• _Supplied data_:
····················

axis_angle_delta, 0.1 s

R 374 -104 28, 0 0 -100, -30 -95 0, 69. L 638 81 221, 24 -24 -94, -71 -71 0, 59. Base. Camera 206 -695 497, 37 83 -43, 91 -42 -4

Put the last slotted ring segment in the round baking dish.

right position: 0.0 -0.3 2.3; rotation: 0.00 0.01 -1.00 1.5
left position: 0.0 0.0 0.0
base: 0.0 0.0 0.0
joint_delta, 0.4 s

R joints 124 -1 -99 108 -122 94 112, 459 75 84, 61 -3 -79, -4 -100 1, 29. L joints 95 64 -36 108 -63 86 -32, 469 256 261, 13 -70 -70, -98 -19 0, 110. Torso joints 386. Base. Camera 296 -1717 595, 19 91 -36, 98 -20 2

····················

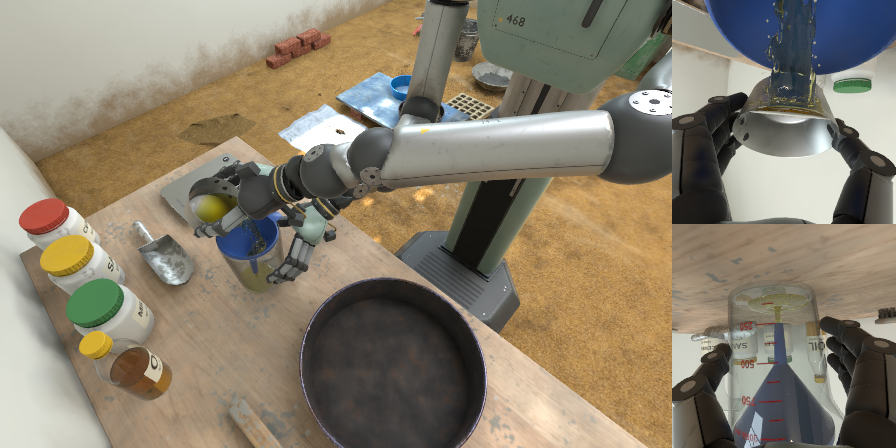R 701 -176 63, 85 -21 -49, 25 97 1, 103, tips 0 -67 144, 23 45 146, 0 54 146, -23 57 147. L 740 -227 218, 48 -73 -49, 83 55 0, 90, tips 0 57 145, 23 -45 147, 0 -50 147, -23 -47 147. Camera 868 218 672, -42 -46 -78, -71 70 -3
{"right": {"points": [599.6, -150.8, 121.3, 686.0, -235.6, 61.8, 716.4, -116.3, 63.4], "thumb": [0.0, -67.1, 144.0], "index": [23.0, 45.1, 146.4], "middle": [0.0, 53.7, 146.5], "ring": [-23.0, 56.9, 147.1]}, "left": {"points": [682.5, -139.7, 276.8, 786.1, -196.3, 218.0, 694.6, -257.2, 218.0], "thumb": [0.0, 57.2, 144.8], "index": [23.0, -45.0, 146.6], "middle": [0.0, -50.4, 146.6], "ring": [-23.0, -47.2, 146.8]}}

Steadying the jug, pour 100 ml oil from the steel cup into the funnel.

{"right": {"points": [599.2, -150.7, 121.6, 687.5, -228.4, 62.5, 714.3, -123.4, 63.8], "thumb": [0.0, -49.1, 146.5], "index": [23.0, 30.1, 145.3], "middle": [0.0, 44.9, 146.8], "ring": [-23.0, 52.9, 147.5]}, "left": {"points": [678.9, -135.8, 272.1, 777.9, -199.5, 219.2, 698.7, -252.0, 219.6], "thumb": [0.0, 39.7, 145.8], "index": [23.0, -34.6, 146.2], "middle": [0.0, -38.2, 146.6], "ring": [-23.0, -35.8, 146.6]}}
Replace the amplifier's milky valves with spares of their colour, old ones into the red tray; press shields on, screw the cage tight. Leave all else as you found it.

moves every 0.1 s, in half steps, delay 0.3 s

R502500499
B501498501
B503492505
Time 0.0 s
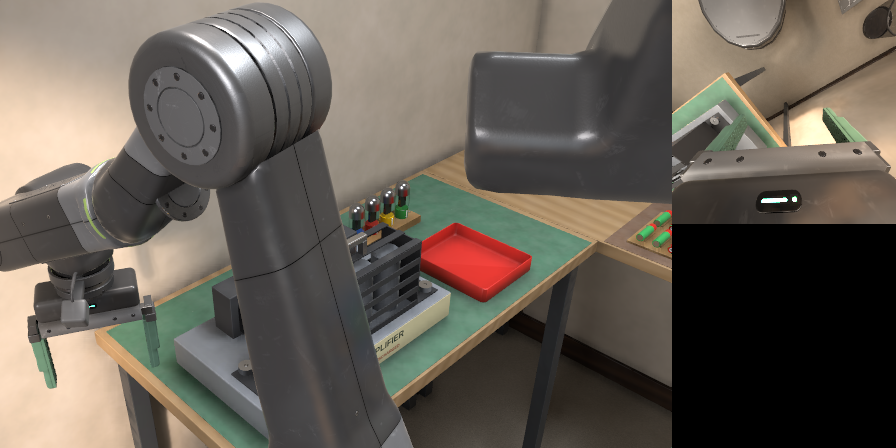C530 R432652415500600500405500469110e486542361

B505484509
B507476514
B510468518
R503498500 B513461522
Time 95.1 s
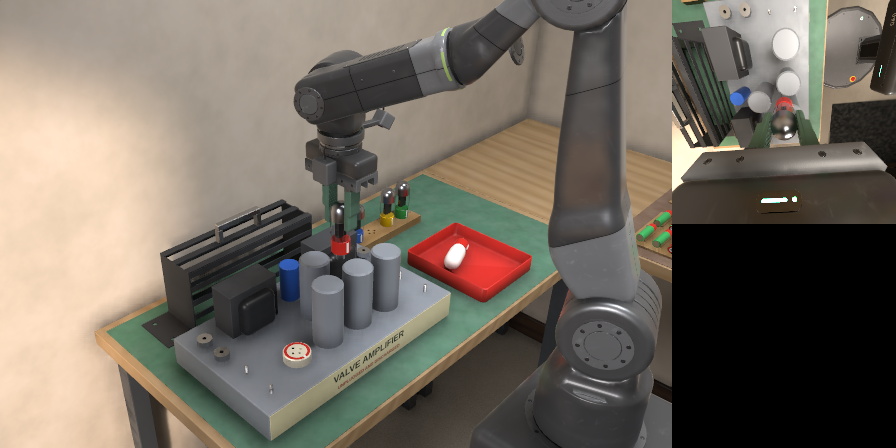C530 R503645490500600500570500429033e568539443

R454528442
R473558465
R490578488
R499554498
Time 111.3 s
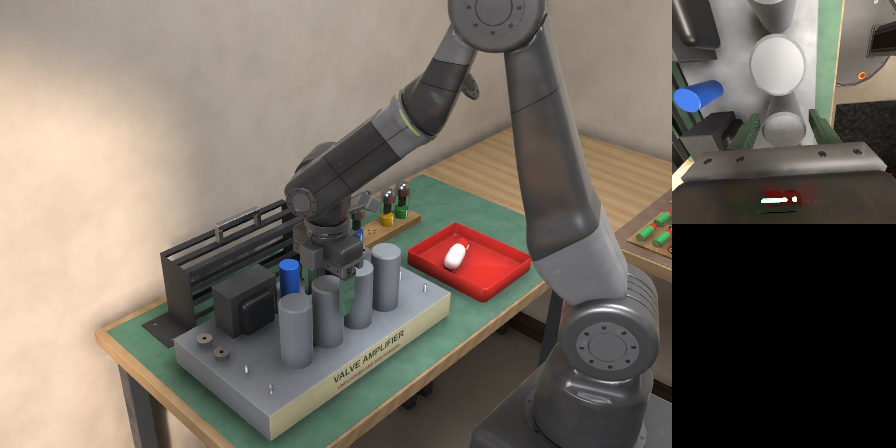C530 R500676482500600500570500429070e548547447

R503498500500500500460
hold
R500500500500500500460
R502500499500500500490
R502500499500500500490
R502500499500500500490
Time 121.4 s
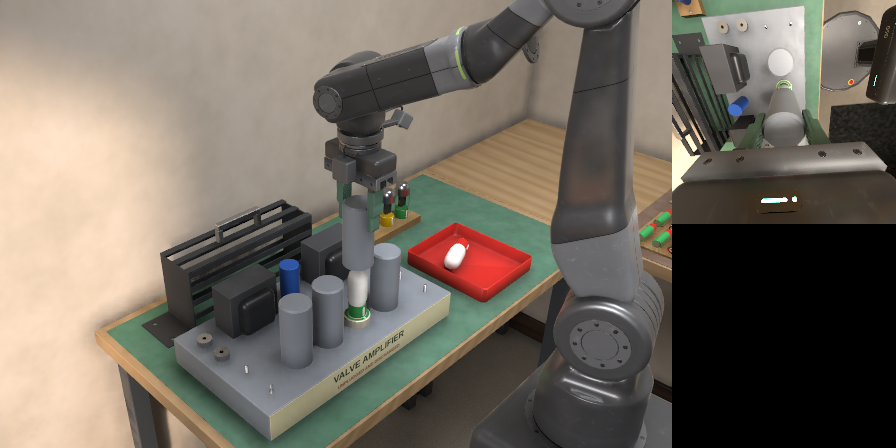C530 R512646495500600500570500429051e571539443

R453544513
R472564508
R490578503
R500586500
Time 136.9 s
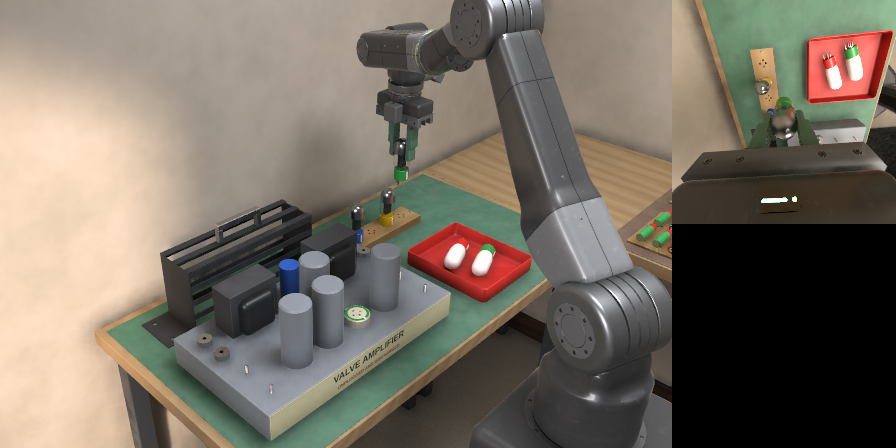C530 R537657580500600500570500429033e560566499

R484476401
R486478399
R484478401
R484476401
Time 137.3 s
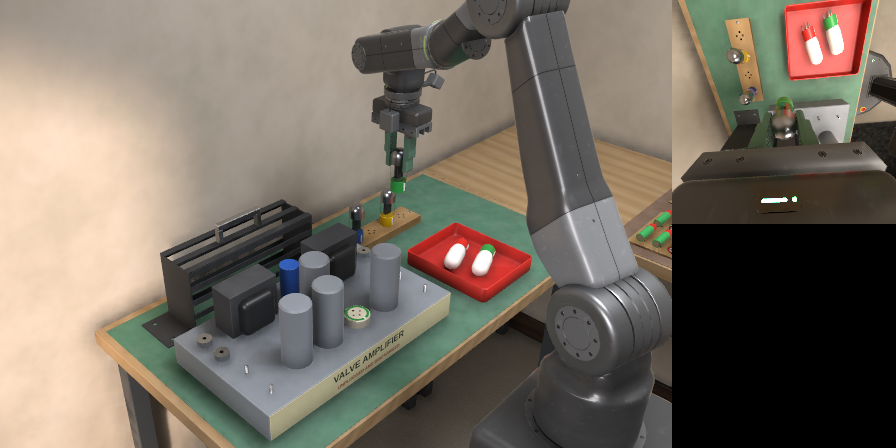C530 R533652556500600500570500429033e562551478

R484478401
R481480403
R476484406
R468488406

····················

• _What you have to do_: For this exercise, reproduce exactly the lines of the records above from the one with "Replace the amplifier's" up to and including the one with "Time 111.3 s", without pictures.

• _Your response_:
Replace the amplifier's milky valves with spares of their colour, old ones into the red tray; press shields on, screw the cage tight. Leave all else as you found it.

moves every 0.1 s, in half steps, delay 0.3 s

R502500499
B501498501
B503492505
Time 0.0 s
C530 R432652415500600500405500469110e486542361

B505484509
B507476514
B510468518
R503498500 B513461522
Time 95.1 s
C530 R503645490500600500570500429033e568539443

R454528442
R473558465
R490578488
R499554498
Time 111.3 s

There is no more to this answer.